Un anno fa, il 29 maggio, i francesi votarono no
al referendum sul Trattato costituzionale europeo.
Tra contestazione della propria classe politica e
della situazione sociale, tra paure e fantasmi d’ogni
tipo, un amalgama di motivazioni portò al netto
rifiuto di una Carta percepita come un’ulteriore
esposizione al ciclone della mondializzazione. Il
55% dei francesi, spinti da una campagna ai confini
del populismo, nelle urne votò no. Aprirono
una breccia e tre giorni dopo furono gli olandesi
a replicare quel rifiuto.
Il Consiglio europeo che lo scorso giugno seguì
quel doppio rifiuto segnò la presa d’atto
della morte della Carta e dell’impasse nella
quale la costruzione di un’Europa politica si
era infilata. I Venticinque capi di stato e di governo
la chiamarono “pausa di riflessione”,
formula di malcelato imbarazzo che apriva un periodo
di navigazione a vista, d’attesa di tempi e
condizioni migliori, di deriva.
“Da un anno si vede un’Europa esitante,
senza strutture, senza istituzioni leggibili, senza
sostegno dell’opinione pubblica”. Alla
televisione Valéry Giscard d’Estaing,
presidente della Convenzione che aveva partorito il
Testo, commenta con amarezza quest’anniversario
e fa notare come la Francia sia stata penalizzata
e abbia perduto la sua posizione trainante con quella
scelta.
Contrariamente a quello che promettevano i partigiani
del no, nessun piano B era nascosto nei cassetti dei
“tecnocrati di Bruxelles” e ora l’Ue
continua a girare grazie all’applicazione del
Trattato di Nizza, che non può certamente definirsi
il migliore quadro istituzionale per un’Unione
a venticinque.
Certo un’influenza notevole il rifiuto francese
e olandese lo ha avuto su almeno un paio di questioni.

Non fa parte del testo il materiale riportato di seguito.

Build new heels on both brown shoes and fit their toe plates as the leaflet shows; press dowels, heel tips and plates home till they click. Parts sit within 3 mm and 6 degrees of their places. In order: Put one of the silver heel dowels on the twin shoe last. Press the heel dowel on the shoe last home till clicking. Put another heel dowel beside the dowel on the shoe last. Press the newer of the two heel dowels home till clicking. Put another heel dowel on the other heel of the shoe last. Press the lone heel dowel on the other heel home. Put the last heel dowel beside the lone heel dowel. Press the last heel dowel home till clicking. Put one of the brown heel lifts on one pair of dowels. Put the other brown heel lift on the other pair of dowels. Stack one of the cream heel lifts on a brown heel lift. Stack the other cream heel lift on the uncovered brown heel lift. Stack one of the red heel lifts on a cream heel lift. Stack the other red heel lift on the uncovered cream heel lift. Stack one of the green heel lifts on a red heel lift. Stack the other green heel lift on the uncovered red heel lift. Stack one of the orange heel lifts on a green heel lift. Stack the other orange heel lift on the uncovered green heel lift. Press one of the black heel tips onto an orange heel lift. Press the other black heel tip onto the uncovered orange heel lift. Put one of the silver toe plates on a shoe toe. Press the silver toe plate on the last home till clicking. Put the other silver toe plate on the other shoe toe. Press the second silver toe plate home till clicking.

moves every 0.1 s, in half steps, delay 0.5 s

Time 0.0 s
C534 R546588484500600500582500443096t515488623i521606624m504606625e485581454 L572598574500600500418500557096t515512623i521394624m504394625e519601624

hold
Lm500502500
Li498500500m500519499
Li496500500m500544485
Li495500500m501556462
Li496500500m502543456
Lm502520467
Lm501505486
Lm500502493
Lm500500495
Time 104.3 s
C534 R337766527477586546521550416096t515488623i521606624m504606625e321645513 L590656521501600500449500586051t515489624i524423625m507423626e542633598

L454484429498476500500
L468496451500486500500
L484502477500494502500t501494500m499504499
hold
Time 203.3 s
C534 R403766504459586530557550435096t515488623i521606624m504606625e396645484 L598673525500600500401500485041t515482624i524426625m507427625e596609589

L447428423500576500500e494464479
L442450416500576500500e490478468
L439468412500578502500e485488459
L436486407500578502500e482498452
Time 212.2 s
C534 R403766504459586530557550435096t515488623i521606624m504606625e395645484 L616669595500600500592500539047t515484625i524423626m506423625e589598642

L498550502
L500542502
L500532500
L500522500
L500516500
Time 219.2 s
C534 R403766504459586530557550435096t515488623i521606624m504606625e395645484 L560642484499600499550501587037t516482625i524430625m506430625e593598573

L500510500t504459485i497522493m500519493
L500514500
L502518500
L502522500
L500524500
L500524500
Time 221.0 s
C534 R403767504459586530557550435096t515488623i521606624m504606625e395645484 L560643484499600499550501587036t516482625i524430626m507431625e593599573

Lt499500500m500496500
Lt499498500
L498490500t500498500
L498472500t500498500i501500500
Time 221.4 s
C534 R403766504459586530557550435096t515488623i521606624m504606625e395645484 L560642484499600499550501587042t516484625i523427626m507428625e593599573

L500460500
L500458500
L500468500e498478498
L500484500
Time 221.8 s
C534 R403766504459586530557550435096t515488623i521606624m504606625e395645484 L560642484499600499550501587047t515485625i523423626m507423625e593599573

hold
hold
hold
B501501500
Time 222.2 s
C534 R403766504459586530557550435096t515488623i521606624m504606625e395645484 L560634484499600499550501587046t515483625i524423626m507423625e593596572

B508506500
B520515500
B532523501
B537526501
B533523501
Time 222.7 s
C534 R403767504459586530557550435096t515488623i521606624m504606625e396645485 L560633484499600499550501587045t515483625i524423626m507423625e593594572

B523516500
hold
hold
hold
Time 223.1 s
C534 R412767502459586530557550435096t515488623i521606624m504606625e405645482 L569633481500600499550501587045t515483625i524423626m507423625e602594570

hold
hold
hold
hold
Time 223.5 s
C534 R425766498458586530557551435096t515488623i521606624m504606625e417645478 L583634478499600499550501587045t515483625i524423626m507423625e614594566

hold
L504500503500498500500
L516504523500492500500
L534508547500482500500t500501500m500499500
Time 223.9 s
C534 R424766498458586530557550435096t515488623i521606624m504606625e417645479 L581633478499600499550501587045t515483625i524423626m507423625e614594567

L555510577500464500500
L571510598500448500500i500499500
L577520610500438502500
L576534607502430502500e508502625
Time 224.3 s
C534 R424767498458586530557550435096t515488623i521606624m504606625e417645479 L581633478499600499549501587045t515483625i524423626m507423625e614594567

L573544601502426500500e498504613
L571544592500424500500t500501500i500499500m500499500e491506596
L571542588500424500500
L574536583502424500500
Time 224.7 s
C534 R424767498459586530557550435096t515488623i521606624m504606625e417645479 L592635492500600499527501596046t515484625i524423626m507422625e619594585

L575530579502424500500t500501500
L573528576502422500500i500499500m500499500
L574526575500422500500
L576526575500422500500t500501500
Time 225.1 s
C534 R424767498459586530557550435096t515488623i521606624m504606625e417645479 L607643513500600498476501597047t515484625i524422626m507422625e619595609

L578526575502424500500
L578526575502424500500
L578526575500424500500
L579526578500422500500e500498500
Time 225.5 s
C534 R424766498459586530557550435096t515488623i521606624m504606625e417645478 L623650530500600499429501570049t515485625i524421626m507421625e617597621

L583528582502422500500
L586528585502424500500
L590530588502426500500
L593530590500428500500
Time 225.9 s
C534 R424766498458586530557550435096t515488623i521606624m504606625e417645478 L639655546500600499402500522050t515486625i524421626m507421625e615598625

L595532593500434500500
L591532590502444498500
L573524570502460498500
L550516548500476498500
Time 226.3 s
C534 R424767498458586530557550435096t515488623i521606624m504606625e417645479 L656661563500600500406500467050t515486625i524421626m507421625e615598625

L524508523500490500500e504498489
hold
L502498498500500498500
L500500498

Non ci si può nascondere, infatti, che se la
celeberrima direttiva Bolkenstein per la liberalizzazione
del mercato dei servizi è stata spuntata della
sua componente più liberale, sia stato per
rispondere alle paure del dumping e della concorrenza
al ribasso “dell’idraulico polacco”;
e che, se un accento tutto rinnovato sia stato messo
sul concetto di “capacità assimilazione”
dell’Unione, è stato per rispondere alle
paure dei cittadini verso un’Europa dai confini
e l’identità non definiti e ai rischi
delle migrazioni.
Sottoscritta a Roma nell’ottobre 2004, la Costituzione
avrebbe dovuto essere ratificata da tutti gli stati
membri nel giro di due anni per entrare in vigore.
Allo stato attuale, oltre ai due rifiuti francese
e olandese che ne pregiudicano l’applicazione,
il testo è stato ratificato con procedura parlamentare
in quattordici paesi e per via referendaria in Spagna
e Lussemburgo. Gli altri hanno sospeso i processi
di ratifica fino al momento in cui si saprà
cosa fare di una Carta che ha solo vita apparente.
Tenuto a margine del dibattito europeo per tutto
lo scorso anno, intorno al tema Costituzione si sono
andati componendo due fronti: da una parte quelli
che il testo lo hanno già ratificato e che
quindi non ne vogliono ufficializzare il decesso e
dall’altra quelli che spingono per una rinegoziazione,
in prima linea quelli che l’hanno rifiutato
per referendum.
Le posizioni dei difensori dell’attuale Carta
si sono però, realisticamente, ammorbidite
e al vertice dello scorso 28 maggio a Klosterneuburg,
vicino Vienna, i ministri degli esteri dei venticinque
hanno convenuto che non si può ripresentare
lo stesso testo a francesi e olandesi e che quindi
un nuovo progetto vada negoziato pur mantenendo la
“sostanza politica” del vecchio.
Ursula Plassnik, la ministra degli esteri austriaca
che presiedeva la riunione, con un certo ottimismo
ha fatto notare come finalmente ora “il cielo
si sia schiarito e le nuvole di tempesta si siano
dissipate”. In realtà la situazione è
bloccata almeno fino all’anno prossimo. Non
a caso la “pausa di riflessione”, che
doveva durarne solo uno, è stata prorogata
di un altro anno.
In questo periodo d’attesa nei due paesi che
hanno rifiutato la Costituzione si terranno le elezioni
e si spera che il quadro politico e sociale diventi
più favorevole al processo di costruzione politica
del continente. Nuovi impulsi e proposte verranno
nel corso del primo semestre dell’anno prossimo,
quando la presidenza di turno dell’Ue spetterà
alla Germania, o durante il primo semestre 2008, quando
spetterà invece alla Francia e al suo nuovo
Presidente.
Come dire: tutto fermo aspettando la Francia.